Registering defibs will help 'save lives', urges Moray councillor
Easier access to your trusted, local news. Have a look at our brand new digital subscription packages!
A MORAY councillor is urging local communities to ensure their public access defibrillators are registered with the emergency services.
Councillor Sonya Warren has said it is essential for the Scottish Ambulance Service to be aware of the location of these devices so they can direct people to the nearest one in the event of an emergency.
She said: "I was concerned when I heard a story from a constituent who had to give CPR and had trouble locating their nearest defib unit.
"It's essential the Ambulance Service have a complete and accurate map of where public access defibs are located – it could literally be the difference between life and death.
"There are a lot of defibs in Moray but not all of them on the www.thecircuit.uk.
"Folk have worked hard to raised funds for many of these vital pieces of equipment, lets try to make sure they can be utilised to their best advantage.
"I'm planning to contact folk where I am aware of defibs but the faster we get them registered, the better informed the emergency services will be and that may save a life."
The www.thecircuit.uk website is run and was founded by the British Heart Foundation (BHF) and they use the information they receive through it to update the Ambulance Service as to public access defibrillator locations.
Defibrillators are devices which try to restore a normal heartbeat by sending an electric pulse or shock to the heart.
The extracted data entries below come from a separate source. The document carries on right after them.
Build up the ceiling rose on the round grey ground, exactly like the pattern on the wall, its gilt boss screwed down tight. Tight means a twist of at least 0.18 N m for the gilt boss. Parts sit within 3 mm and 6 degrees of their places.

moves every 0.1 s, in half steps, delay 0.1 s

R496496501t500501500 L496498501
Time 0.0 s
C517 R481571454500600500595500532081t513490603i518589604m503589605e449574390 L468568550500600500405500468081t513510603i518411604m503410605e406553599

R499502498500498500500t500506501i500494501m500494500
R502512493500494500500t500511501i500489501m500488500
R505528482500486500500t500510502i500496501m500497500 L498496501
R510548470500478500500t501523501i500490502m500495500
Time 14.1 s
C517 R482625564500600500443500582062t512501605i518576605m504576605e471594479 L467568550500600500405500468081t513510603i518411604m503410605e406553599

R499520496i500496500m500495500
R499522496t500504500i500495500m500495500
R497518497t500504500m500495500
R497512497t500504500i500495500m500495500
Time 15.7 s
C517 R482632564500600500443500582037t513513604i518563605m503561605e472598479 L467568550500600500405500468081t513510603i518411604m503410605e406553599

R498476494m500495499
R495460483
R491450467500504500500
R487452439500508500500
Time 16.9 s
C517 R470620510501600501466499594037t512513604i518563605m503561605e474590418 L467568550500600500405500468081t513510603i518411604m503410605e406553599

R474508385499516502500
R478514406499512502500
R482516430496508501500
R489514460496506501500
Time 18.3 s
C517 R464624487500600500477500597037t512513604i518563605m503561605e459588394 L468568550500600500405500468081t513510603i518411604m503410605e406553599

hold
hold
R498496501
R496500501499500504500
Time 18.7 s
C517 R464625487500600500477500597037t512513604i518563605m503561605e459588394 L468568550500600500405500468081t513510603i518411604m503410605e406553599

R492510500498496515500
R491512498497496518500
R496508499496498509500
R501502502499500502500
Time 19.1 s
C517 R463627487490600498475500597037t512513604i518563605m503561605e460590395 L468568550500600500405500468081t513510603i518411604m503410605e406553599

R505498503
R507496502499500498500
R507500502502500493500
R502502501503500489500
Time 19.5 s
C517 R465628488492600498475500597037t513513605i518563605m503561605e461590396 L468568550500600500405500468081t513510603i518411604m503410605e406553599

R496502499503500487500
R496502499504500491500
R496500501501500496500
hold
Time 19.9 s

They are used to prevent or correct an arrhythmia – a heartbeat which is either too slow or too fast. The devices can also be used to restart a heart which has stopped beating, for example as a result of a heart attack.
Many types of defibrillator can be used without any training and will not allow a shock to be administered unless one is required.
The Circuit aims to link a UK-wide network of defibrillators to every ambulance service in the country and the public in a bid to help save more lives from out of hospital cardiac arrests (OHCA). According to the BHF just one in 10 OHCA survives with just five percent of casualties receiving bystander defibrillating.
Early defibrillation and CPR can double the chances of surviving an OHCA.
The BHF have stated that tens of thousands of defibrillators are currently not known by ambulance services and that devices are much more likely to be used if they are registered.